Est-ce que vous avez, vous aussi, l’angoisse de la page blanche ?

[question adressée par Hélène M., région de Berne]

 

Ah là, là, chère Hélène, pour le coup, votre question est vraiment une question qui tue, ou qui me tue, disons. N’y voyez aucune méchanceté de ma part à votre égard, plutôt un clin d’œil. On m’adresse souvent cette demande lors des rencontres publiques, et si j’ai lancé cette rubrique, c’est aussi dans l’espoir qu’en empoignant par écrit certaines de ces Questions qui tuent > je n’aurai plus à y revenir par oral à l’avenir.
Naïve ? Je vous laisse conclure…

J’ignore d’où vient cette histoire de page blanche.
Elle a sans doute été ressassée par des gens qui prennent volontiers des poses d’écrivain. Tant de clichés ridicules, alignés comme des troufions lors d’une visite d’inspection : écriture la nuit, après de grosses journées au boulot, bouteille de whisky à portée de main, désespoir métaphysique, visions fulgurantes, ouvrage cent fois remis sur le métier (alors que, dans de nombreux cas, il ne l’a visiblement pas même été deux fois…) bref,  jouer à l’ « écrivain », c’est vraiment tout un folklore !

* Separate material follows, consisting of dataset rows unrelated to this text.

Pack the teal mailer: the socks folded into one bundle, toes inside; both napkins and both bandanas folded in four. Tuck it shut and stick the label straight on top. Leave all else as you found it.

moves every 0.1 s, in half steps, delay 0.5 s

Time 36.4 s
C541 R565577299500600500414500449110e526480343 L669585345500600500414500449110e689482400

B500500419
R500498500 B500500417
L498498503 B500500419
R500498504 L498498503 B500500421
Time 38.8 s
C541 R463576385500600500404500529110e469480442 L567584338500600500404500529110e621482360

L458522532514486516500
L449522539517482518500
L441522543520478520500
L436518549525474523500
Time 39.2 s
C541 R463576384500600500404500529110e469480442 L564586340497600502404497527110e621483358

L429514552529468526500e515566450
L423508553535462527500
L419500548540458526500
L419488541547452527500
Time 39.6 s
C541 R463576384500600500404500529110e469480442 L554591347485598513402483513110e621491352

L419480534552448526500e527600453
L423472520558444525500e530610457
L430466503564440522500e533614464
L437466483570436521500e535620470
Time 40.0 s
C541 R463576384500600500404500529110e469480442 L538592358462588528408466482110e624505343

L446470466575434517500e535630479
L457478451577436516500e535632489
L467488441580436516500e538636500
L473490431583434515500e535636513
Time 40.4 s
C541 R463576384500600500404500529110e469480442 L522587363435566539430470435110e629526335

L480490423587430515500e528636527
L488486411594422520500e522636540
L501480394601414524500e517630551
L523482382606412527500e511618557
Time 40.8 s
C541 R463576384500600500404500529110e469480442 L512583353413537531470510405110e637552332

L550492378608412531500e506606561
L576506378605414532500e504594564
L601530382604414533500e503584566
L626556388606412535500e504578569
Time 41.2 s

Ça me fait penser à ces artistes qui continuent à répéter, la bouche illuminée, des choses comme « oh vous savez, moi, ce que je fais, c’est pas du tout un travail, pas-du-tout-du-tout, c’est une telle passion, vous comprenez ? ». 
Ce sont des rengaines comme celles-ci qui contribuent, à mon humble avis, à faire perdurer au sein de l’opinion publique l’idée que le travail de création artistique relève, au mieux, de l’inspiration subite (on l’a ou on ne l’a pas), du hasard heureux, de l’acte spontané, du don (forcément inné), quand il ne ressort pas de la fainéantise, doublée d’une incapacité totale à travailler pour de vrai et à faire face à des responsabilités.

J’ignore tout de cette angoisse de la page blanche.
En revanche, j’ignore de moins en moins ce qu’implique le fait d’écrire de la littérature.
J’éprouve plutôt, voyez-vous, une sorte d’angoisse de la page noire. Si noire qu’il s’agit de l’éclaircir, par un travail incessant, accaparant, sur les mots, les phrases, le rythme, les enchaînements etc.
Autre grand souci : que tout reste vivant sur la durée. Pas sur une semaine, ni sur un mois. Sur des années de travail.
Vivant. Tel est le mot-clé.
Et puis, il y a la question de la concentration. Elle doit être totale. Cela mobilise beaucoup de forces, physiques et mentales, afin d’y être, à chaque fois. Dans le texte, je veux dire. Indépendamment de tout ce qui se passe, par ailleurs, dans sa propre vie. Alors le whisky au travail, Hélène, laissons-le dans l’armoire des clichés.
Une autre angoisse ? La poubelle. Vous savez, ce truc dans lequel on jette les déchets ? Hop ! le couvercle s’ouvre, et des semaines de travail s’y engouffrent. Après ça, il s’agit de rester aussi serein qu’un brave Bouddha.

L’écriture d’un roman relève, dans mon expérience, de l’aventure sur un terrain inconnu et qui le demeure jusqu’au bout, pour une grande part. L’enjeu consiste à laisser des personnages exister, à leur propre gré, et non à mon gré, à laisser des atmosphères se développer. La langue est un matériau vivant. L’écriture littéraire est donc un travail sur une matière qui change sans cesse.
Il s’agit de la laisser vivre, tout en la travaillant énormément, voilà le paradoxe.

À part ça, c’est une chance de pouvoir écrire.
Celle d’oser grimper sur le fil, d’écarter les bras, et de commencer la traversée.

Je vous souhaite de faire de bonnes rencontres littéraires.

Une suggestion de lecture : La méthode Mila de Lydie Salvayre >
Un homme adepte de la rationalité, et du contrôle de sa vie par l’intellect, se retrouve à devoir prendre en charge sa vieille mère impotente. Médecin-psychiatre de formation, Lydie Salvayre met littéralement en scène dans ce texte le besoin que nous avons tous de nous échapper par la fiction et l’imagination, sans lesquelles notre vie n’aurait guère plus d’envergure qu’une notice d’utilisation pour un robot-aspirateur.